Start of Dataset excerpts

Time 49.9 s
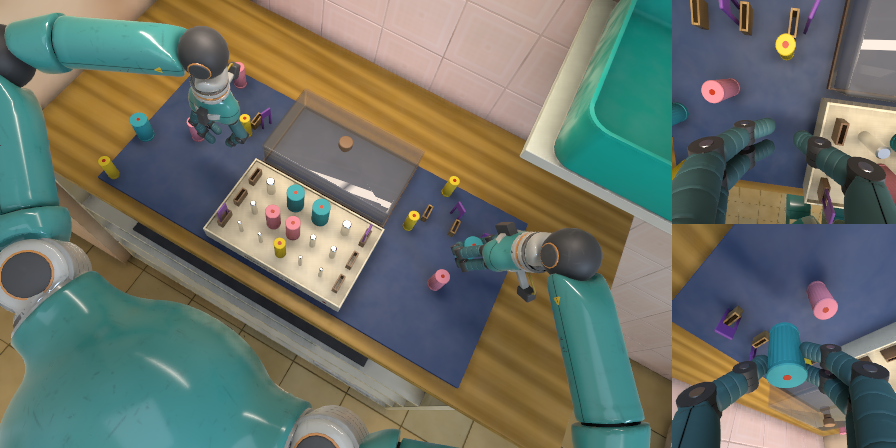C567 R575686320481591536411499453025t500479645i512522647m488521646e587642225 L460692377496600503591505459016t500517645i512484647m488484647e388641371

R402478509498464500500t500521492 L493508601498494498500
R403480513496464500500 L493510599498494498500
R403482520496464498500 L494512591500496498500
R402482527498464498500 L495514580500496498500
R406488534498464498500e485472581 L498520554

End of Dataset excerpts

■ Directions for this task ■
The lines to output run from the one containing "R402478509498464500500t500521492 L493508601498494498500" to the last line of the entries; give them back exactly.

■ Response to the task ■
R402478509498464500500t500521492 L493508601498494498500
R403480513496464500500 L493510599498494498500
R403482520496464498500 L494512591500496498500
R402482527498464498500 L495514580500496498500
R406488534498464498500e485472581 L498520554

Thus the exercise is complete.